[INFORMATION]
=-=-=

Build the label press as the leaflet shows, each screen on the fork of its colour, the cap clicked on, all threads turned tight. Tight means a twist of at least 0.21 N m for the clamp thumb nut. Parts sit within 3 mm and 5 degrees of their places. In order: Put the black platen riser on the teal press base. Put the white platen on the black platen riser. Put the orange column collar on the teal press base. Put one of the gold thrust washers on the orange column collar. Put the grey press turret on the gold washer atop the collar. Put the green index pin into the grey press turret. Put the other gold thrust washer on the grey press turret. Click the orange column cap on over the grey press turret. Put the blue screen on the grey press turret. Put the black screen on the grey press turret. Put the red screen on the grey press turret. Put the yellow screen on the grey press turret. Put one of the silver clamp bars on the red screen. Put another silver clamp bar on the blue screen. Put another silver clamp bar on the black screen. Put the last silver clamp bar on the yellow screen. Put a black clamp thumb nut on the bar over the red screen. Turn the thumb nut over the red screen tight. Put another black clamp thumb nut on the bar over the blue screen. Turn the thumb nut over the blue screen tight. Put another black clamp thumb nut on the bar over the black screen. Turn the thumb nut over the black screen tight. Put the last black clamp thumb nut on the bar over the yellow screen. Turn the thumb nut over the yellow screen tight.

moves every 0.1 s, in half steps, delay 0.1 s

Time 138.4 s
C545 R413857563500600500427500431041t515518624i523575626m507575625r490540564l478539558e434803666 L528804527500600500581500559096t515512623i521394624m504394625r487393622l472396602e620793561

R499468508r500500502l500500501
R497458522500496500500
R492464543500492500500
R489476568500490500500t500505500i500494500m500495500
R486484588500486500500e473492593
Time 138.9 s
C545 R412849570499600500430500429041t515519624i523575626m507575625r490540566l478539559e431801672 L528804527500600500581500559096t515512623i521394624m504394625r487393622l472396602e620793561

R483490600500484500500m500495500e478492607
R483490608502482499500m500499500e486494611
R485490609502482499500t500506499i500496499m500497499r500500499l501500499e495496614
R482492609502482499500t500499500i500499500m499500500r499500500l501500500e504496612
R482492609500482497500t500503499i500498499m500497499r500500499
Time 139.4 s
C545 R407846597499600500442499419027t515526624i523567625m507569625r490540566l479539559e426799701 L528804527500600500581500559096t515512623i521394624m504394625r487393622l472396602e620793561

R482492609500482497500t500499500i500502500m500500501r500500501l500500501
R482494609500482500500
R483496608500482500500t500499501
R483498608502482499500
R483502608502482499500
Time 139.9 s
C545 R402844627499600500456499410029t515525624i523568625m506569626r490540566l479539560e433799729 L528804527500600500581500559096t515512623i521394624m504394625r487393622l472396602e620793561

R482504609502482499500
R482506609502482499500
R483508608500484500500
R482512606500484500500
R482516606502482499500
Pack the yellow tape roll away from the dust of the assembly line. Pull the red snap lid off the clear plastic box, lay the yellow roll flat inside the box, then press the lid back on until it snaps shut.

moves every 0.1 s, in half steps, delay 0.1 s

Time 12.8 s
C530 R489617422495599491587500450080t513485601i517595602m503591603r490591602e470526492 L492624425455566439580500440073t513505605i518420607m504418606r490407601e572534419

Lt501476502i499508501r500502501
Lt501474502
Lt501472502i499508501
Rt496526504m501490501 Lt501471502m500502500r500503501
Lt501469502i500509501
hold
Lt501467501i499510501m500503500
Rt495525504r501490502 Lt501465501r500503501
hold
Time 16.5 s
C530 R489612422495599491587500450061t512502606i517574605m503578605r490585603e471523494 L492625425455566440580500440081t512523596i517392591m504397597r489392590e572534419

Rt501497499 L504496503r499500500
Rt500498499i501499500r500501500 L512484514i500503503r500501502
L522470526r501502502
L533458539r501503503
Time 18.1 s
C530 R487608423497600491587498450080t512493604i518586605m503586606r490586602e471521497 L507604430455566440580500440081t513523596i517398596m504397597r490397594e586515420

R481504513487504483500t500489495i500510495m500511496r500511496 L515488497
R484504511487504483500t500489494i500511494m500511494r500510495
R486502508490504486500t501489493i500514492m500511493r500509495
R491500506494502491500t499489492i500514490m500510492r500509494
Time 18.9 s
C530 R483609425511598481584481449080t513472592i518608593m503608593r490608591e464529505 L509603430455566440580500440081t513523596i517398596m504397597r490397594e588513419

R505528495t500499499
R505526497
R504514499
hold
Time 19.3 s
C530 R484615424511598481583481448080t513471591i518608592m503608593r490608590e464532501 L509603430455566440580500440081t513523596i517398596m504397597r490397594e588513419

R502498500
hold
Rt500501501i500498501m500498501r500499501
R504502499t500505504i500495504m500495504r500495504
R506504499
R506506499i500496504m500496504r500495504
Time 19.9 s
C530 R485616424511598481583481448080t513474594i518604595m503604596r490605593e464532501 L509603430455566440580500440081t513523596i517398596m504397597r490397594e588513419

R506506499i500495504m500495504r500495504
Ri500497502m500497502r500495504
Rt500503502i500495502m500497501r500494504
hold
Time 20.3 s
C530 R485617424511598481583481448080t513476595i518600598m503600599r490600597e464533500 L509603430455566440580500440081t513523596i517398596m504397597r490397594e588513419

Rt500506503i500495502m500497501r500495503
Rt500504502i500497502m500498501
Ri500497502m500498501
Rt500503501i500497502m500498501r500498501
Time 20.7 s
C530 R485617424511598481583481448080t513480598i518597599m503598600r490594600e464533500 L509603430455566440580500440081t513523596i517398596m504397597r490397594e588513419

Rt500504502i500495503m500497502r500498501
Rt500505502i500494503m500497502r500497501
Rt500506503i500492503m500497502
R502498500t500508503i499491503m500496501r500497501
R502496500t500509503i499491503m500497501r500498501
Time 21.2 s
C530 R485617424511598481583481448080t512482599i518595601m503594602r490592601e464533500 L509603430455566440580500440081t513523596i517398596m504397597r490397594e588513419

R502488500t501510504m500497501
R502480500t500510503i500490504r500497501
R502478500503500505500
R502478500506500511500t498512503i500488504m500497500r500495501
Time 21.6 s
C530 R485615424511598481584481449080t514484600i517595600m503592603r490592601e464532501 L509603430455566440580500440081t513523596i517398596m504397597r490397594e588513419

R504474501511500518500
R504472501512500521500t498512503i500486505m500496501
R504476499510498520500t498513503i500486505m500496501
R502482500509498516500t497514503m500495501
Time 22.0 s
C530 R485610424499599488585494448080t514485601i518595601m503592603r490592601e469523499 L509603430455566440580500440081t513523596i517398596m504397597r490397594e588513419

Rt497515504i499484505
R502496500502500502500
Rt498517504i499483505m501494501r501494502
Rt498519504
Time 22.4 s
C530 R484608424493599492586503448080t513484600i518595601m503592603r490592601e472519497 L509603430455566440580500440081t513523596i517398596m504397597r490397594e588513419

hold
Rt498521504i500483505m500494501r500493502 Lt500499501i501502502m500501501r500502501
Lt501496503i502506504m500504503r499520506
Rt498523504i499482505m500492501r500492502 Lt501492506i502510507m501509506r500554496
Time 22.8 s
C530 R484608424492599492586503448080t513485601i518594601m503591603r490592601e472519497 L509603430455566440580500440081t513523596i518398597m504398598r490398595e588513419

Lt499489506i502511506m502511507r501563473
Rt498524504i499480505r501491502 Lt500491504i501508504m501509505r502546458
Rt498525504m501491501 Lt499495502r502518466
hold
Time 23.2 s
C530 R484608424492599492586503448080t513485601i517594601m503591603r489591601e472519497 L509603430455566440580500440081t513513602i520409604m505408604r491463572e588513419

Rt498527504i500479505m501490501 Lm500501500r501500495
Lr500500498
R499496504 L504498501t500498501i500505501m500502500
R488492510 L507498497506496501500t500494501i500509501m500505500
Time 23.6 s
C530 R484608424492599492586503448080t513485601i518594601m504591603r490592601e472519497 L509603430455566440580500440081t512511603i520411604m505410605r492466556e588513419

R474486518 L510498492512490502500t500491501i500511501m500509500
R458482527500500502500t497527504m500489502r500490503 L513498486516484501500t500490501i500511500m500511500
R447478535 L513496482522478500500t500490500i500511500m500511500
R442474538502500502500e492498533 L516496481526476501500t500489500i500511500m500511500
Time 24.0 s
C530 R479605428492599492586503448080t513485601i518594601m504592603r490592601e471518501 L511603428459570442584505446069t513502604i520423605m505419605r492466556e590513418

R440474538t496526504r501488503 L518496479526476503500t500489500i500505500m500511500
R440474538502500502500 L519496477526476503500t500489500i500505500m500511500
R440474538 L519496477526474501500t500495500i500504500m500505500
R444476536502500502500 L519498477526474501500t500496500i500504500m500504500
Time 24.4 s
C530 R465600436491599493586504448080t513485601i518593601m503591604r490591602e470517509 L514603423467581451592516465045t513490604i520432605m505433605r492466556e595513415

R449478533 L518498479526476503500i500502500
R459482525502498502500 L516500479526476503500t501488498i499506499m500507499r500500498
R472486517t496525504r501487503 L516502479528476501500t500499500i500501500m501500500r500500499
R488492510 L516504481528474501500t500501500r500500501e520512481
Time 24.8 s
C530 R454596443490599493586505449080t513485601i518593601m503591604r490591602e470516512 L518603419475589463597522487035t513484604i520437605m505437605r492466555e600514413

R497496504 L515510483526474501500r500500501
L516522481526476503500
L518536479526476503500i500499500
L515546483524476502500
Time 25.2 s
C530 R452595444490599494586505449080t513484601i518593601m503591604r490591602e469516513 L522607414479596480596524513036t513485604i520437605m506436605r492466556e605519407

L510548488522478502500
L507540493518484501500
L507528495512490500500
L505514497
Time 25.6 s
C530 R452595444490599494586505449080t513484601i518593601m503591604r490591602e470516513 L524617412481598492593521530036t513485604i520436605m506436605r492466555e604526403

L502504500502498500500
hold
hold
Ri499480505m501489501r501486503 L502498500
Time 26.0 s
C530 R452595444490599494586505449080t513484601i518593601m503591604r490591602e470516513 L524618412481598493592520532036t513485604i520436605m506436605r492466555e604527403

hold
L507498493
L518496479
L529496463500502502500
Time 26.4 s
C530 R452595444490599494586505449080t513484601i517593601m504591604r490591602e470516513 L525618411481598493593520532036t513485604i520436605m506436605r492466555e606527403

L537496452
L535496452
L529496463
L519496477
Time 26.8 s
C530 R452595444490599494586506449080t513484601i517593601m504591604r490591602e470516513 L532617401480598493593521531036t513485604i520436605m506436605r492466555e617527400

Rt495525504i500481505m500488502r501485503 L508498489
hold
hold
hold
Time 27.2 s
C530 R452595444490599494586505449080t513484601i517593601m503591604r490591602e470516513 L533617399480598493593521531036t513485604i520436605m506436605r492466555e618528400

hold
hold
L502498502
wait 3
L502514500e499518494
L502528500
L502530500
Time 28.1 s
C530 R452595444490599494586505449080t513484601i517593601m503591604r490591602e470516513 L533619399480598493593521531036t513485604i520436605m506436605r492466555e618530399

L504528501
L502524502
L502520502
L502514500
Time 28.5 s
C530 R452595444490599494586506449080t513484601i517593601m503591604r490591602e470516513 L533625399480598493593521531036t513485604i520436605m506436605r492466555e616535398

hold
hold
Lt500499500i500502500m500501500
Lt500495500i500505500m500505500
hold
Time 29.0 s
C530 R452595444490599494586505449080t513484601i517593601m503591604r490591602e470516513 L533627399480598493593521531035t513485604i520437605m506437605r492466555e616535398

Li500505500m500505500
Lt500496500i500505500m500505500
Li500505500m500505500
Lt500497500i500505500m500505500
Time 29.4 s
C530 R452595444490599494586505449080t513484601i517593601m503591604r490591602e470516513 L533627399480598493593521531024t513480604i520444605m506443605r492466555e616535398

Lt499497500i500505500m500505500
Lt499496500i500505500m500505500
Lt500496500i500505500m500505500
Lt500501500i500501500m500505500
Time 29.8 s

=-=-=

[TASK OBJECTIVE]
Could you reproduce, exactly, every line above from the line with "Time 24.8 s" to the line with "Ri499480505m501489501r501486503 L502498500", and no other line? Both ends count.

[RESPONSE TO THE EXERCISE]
Time 24.8 s
C530 R454596443490599493586505449080t513485601i518593601m503591604r490591602e470516512 L518603419475589463597522487035t513484604i520437605m505437605r492466555e600514413

R497496504 L515510483526474501500r500500501
L516522481526476503500
L518536479526476503500i500499500
L515546483524476502500
Time 25.2 s
C530 R452595444490599494586505449080t513484601i518593601m503591604r490591602e469516513 L522607414479596480596524513036t513485604i520437605m506436605r492466556e605519407

L510548488522478502500
L507540493518484501500
L507528495512490500500
L505514497
Time 25.6 s
C530 R452595444490599494586505449080t513484601i518593601m503591604r490591602e470516513 L524617412481598492593521530036t513485604i520436605m506436605r492466555e604526403

L502504500502498500500
hold
hold
Ri499480505m501489501r501486503 L502498500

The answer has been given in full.